Jessica isn’t moving, so Marcus stops, too. He takes this moment of stillness to look at her, to confirm yet again that it really is her. She really is here. He contemplates her profile and notes that there is a sprinkle clinging to her jaw, a tiny pink speck desperately holding on for dear life. The sight of it makes him grin, but it’s his own laughable personification of and identification with the sprinkle that makes him snort out loud.
“What’s so funny?” Jessica asks. Her tone is more cautious than caustic.
All of this, thinks Marcus. Not ha-ha funny but strange funny. The Queens warning, hearing your name, getting run over, stalking you from afar, almost getting hauled off for loitering, being rescued by you, Jessica Darling, standing inches away from me with a pink sprinkle dangling from your pale cheek, an innocent patch of skin that I’m not allowed to reach out and touch …
“What?!”
He is standing there, staring at the sprinkle, forgetting to speak. “There’s a sprinkle stuck to your face,” he finally says.
“There is?” she says, frantically wiping all around her face with her hand, yet still missing the spot. “Where?”
He wants to free the sprinkle with his fingertip but thinks better of it. He points to the same spot on his own jaw and rubs. She mimics the gesture, and the sprinkle falls to the floor.

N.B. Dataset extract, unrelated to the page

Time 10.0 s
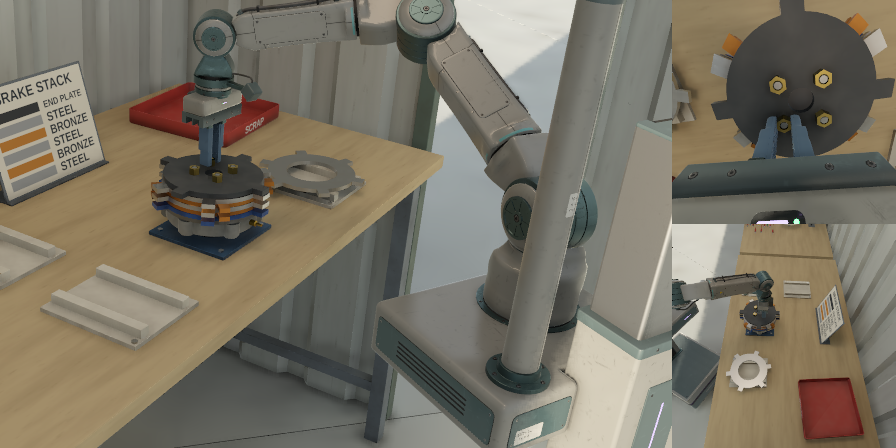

“There also appears to be a smudge of frosting in the corner of your mouth.”
“What?” she yelps, licking all around her mouth like a slobbery pup. “I can’t believe Sylvia didn’t tell me!”
“Who’s Sylvia?”
“The Clear Sky customer service representative,” Jessica quickly answers. “I was talking to her for, like, ten minutes, and she didn’t bother to tell me I had food all over my face.”
“And,” Marcus says, directing her attention downward to the rubber tip of her Converse sneaker, “on your shoe.”